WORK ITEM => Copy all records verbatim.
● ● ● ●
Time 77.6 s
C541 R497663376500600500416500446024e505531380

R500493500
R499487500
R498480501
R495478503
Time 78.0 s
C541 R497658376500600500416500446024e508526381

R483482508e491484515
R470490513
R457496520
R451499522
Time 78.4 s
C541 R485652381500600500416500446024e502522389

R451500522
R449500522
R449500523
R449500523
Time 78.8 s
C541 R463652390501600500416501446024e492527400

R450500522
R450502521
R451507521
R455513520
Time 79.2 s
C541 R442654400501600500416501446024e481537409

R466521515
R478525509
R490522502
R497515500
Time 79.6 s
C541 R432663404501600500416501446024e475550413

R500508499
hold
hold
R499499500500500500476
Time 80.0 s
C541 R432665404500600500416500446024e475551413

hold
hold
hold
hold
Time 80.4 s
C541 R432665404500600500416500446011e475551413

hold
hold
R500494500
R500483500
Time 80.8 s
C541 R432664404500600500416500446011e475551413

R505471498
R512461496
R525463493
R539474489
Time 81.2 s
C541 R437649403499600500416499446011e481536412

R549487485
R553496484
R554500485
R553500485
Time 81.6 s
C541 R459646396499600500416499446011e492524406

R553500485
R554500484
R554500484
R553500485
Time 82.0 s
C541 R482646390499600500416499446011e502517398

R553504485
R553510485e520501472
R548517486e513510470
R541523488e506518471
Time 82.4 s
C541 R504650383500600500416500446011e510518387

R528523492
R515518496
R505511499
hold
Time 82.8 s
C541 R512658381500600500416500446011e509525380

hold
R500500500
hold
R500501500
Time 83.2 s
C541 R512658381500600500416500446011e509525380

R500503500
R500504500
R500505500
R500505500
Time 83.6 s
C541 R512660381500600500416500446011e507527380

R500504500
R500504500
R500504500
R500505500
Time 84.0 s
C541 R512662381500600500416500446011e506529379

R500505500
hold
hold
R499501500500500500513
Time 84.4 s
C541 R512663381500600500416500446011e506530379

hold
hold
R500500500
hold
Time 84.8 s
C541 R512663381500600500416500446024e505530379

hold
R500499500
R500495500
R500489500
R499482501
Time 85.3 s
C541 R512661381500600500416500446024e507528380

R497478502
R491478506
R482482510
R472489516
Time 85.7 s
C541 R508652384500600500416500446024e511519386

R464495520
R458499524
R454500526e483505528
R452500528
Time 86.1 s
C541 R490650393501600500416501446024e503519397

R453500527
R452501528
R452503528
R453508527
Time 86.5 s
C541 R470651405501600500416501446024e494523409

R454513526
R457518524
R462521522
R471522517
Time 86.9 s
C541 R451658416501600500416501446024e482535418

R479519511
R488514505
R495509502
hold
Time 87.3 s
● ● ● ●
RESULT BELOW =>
Time 77.6 s
C541 R497663376500600500416500446024e505531380

R500493500
R499487500
R498480501
R495478503
Time 78.0 s
C541 R497658376500600500416500446024e508526381

R483482508e491484515
R470490513
R457496520
R451499522
Time 78.4 s
C541 R485652381500600500416500446024e502522389

R451500522
R449500522
R449500523
R449500523
Time 78.8 s
C541 R463652390501600500416501446024e492527400

R450500522
R450502521
R451507521
R455513520
Time 79.2 s
C541 R442654400501600500416501446024e481537409

R466521515
R478525509
R490522502
R497515500
Time 79.6 s
C541 R432663404501600500416501446024e475550413

R500508499
hold
hold
R499499500500500500476
Time 80.0 s
C541 R432665404500600500416500446024e475551413

hold
hold
hold
hold
Time 80.4 s
C541 R432665404500600500416500446011e475551413

hold
hold
R500494500
R500483500
Time 80.8 s
C541 R432664404500600500416500446011e475551413

R505471498
R512461496
R525463493
R539474489
Time 81.2 s
C541 R437649403499600500416499446011e481536412

R549487485
R553496484
R554500485
R553500485
Time 81.6 s
C541 R459646396499600500416499446011e492524406

R553500485
R554500484
R554500484
R553500485
Time 82.0 s
C541 R482646390499600500416499446011e502517398

R553504485
R553510485e520501472
R548517486e513510470
R541523488e506518471
Time 82.4 s
C541 R504650383500600500416500446011e510518387

R528523492
R515518496
R505511499
hold
Time 82.8 s
C541 R512658381500600500416500446011e509525380

hold
R500500500
hold
R500501500
Time 83.2 s
C541 R512658381500600500416500446011e509525380

R500503500
R500504500
R500505500
R500505500
Time 83.6 s
C541 R512660381500600500416500446011e507527380

R500504500
R500504500
R500504500
R500505500
Time 84.0 s
C541 R512662381500600500416500446011e506529379

R500505500
hold
hold
R499501500500500500513
Time 84.4 s
C541 R512663381500600500416500446011e506530379

hold
hold
R500500500
hold
Time 84.8 s
C541 R512663381500600500416500446024e505530379

hold
R500499500
R500495500
R500489500
R499482501
Time 85.3 s
C541 R512661381500600500416500446024e507528380

R497478502
R491478506
R482482510
R472489516
Time 85.7 s
C541 R508652384500600500416500446024e511519386

R464495520
R458499524
R454500526e483505528
R452500528
Time 86.1 s
C541 R490650393501600500416501446024e503519397

R453500527
R452501528
R452503528
R453508527
Time 86.5 s
C541 R470651405501600500416501446024e494523409

R454513526
R457518524
R462521522
R471522517
Time 86.9 s
C541 R451658416501600500416501446024e482535418

R479519511
R488514505
R495509502
hold
Time 87.3 s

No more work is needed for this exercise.